Reculer une partie des dépôts d’hydrocarbures de la Pallice pour mieux sécuriser les habitants du quartier est techniquement possible et financièrement coûteux. Telle est la conclusion de l’étude que l’Institut national de l’environnement et des risques industriels (Ineris) a remise – le 27 mars – à la préfète de la Charente-Maritime, Béatrice Abollivier (1).
Ce rapport s’inscrit dans la préparation du Plan de prévention des risques technologiques (PPRT) des sociétés pétrolières Picoty et SDLP que la préfecture veut boucler avant la fin de l’année. Il avait été commandé à l’Ineris, à la demande pressante d’une association du quartier, Respire.
Conclusions attendues
Le rapport ne fait que confirmer ce que personne n’ignorait : déplacer des cuves revient bien plus cher (27,3 millions d’euros) que de déloger leurs plus proches riverains (3 M€). Pour la société Picoty, l’Ineris préconise la suppression de six cuves de gasoil, d’un volume total de 84 775 mètres cubes, compensée par la reconstruction de quatre nouveaux bacs de même contenance au nord du site. La capacité de trois autres cuves serait réduite au moins de moitié.
Pour SDLP ( filiale de Total), moins proche des habitations, la sécurisation de deux cuves, par la mise en place d’une double paroi, suffirait à réduire le risque.
Ce jeu de cuves musicales permettrait de sortir « 16 enjeux » (traduisez des habitations) de la « zone de délaissement » ( comprenez d’expropriation) prévue par le PPRT, lequel concerne au total quelque 500 immeubles et plus de 1 500 personnes. C’est-à-dire que leurs propriétaires ne seraient plus expulsables mais devraient procéder (en partie à leurs frais) à des travaux de sécurité dans leur logement.
« Nous, nous proposons des solutions techniques, confie-t-on à l’Ineris, notre mission n’est pas de les chiffrer. » L’évaluation financière est donc le fait de l’exploitant, la société Picoty. Les 27,3 M€ comprennent la construction des quatre nouvelles cuves pour 22,4 M€ et le démantèlement ou la réduction des neuf anciennes pour 4,9 M€. Soit neuf fois la somme que, selon l’estimation des Domaines, l’État débourserait pour racheter les 16 « enjeux » concernés.
« Une question politique »
27 millions d’un côté, 3 de l’autre. L’association Respire ne veut pas laisser la préfecture résumer le débat à cette simple équation. Elle fait valoir que, pour prix de son investissement, Picoty disposerait de bacs flambant neufs (si l’on ose dire) au lieu de ses anciennes cuves amorties depuis plusieurs crises pétrolières.

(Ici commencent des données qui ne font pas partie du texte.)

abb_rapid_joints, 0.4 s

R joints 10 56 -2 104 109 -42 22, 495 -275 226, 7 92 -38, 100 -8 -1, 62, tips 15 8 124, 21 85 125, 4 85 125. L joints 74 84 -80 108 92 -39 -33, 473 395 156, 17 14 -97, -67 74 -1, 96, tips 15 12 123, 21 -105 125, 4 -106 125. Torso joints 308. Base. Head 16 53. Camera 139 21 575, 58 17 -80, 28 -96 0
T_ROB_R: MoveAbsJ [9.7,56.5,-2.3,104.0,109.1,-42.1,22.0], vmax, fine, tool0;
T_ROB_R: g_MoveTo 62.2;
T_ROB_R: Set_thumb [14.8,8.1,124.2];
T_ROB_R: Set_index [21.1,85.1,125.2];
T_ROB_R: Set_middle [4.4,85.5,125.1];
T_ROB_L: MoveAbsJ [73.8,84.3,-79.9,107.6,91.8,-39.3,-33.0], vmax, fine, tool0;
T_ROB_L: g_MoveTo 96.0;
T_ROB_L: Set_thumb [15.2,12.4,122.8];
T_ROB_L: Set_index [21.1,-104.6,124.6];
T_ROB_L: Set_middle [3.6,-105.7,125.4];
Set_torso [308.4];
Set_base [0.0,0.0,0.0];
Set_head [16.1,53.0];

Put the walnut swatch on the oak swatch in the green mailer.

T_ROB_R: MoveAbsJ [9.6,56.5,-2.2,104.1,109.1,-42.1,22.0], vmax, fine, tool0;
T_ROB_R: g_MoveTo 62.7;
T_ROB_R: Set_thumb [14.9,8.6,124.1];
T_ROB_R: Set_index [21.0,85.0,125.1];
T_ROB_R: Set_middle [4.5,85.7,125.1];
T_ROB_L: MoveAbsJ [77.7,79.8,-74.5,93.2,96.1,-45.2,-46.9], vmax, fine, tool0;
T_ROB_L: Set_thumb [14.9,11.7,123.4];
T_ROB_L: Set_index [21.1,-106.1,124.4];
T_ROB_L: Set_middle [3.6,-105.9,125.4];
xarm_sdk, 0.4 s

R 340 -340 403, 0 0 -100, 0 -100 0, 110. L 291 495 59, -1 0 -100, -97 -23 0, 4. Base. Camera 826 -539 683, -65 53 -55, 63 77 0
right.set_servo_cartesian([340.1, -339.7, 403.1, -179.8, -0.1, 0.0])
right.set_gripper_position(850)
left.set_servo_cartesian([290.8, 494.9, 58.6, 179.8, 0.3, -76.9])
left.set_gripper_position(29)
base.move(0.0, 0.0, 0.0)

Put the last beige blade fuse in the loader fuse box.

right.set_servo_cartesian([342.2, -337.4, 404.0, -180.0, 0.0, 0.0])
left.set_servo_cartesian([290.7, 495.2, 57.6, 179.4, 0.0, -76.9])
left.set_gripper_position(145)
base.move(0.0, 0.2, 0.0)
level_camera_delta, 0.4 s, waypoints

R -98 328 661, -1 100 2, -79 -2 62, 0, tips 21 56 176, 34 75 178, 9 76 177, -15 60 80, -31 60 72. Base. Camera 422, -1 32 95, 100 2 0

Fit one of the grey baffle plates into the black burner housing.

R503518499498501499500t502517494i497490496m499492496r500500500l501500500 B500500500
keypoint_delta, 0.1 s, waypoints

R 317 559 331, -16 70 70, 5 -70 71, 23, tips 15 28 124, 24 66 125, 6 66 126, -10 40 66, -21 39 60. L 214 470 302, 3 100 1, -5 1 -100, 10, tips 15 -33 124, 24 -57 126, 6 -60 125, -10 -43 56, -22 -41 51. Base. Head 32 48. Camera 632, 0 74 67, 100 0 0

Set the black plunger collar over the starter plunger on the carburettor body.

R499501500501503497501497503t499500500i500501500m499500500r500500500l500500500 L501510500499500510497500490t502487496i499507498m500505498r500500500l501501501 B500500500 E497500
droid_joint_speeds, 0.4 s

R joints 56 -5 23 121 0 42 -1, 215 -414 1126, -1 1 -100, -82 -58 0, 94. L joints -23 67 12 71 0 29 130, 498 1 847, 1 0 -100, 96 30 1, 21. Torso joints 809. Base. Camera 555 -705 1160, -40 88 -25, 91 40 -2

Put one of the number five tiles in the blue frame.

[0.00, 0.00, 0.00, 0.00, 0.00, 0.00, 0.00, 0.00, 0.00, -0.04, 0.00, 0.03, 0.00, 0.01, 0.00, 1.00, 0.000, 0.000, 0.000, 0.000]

Elle rappelle aussi que l’évaluation est celle de l’industriel, lequel a tout intérêt à alourdir la facture.
Et puis, ajoute son président, Raymond Bozier, « c’est avant tout une question politique : il faut savoir ce qui est le plus important, des intérêts économiques d’un pétrolier ou de ceux collectifs des habitants de Laleu et la Pallice. »
Jeudi à la préfecture, Raymond Bozier a claqué la porte de la commission de suivi des sites, pour protester contre « l’omnipotence de l’État » qui « considère les riverains comme quantité négligeable. »
(1) Le document est consultable sur le site de la Dreal Poitou-Charentes (Direction régionale de l’environnement, de l’aménagement et du logement).